Quran Speech to Text Dataset

The dataset is structured as the following:

audio_data/
  reader_1/
     001001.mp3 (surah 1, ayah 1)
     001002.mp3
     ...
  reader_2/
     001001.mp3
    ...
      114006.mp3 (surah 114, ayah 6)
   reader_3/
...


Note, that not all readers have all the 6236 ayat of Quran, some may not even have all the 114 surahs.

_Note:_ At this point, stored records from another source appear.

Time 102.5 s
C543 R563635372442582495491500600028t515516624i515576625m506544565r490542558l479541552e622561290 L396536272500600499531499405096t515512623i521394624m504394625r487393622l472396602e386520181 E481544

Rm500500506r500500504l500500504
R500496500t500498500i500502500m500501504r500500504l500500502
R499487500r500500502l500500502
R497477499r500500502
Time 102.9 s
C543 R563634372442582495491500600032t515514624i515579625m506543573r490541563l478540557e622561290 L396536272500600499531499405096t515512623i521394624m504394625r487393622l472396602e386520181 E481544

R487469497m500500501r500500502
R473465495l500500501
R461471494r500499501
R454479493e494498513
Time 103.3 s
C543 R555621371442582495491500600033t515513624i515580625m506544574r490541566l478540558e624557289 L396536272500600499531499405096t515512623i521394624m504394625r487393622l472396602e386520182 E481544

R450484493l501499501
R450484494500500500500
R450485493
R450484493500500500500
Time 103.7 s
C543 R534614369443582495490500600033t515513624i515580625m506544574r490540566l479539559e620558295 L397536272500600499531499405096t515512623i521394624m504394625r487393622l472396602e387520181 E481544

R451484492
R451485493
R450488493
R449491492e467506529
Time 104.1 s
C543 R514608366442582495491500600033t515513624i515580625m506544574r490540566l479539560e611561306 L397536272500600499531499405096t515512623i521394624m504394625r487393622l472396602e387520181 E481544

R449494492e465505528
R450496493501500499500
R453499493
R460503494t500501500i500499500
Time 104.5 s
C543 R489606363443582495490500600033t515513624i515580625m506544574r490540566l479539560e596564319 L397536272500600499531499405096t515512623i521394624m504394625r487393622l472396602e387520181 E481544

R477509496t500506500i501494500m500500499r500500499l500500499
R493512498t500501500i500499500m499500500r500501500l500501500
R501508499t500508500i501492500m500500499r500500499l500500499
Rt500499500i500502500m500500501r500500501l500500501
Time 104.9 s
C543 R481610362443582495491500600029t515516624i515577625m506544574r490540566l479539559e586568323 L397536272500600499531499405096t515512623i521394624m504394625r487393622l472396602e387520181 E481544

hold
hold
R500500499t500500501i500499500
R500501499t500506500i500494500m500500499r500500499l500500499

The text of the surahs is in the all_ayat.json file. all_ayat.json file has all the surahs and ayas in Arabic text.
json key format is "1_1" for surah 1 ayah 1, or "114_2" (surah 114 ayah 2). In other words, "xxx_yyy" where x is surah number and y is ayah number up to 3 digits long.
{"tafsir":{"1_1":{"text":"بِسْمِ اللَّهِ الرَّحْمَٰنِ الرَّحِيمِ"},"1_2":{"text":"الْحَمْدُ لِلَّهِ رَبِّ الْعَالَمِينَ"},"1_3":{"text":"الرَّحْمَٰنِ الرَّحِيمِ"},"1_4":{"text":"مَالِكِ يَوْمِ الدِّينِ"},"1_5":{"text":"إِيَّاكَ نَعْبُدُ وَإِيَّاكَ نَسْتَعِينُ"},"1_6":{"text":"اهْدِنَا الصِّرَاطَ الْمُسْتَقِيمَ"}, ...}

Some extra machine learning input convenience notes:

audo_list.txt has a list of all mp3 files found in the audio_data directory, transcripts.tsv is a tab-separated-value file that can be used as an input to a machine learning program. It has the format Path-Duration(in seconds) -Arabic text.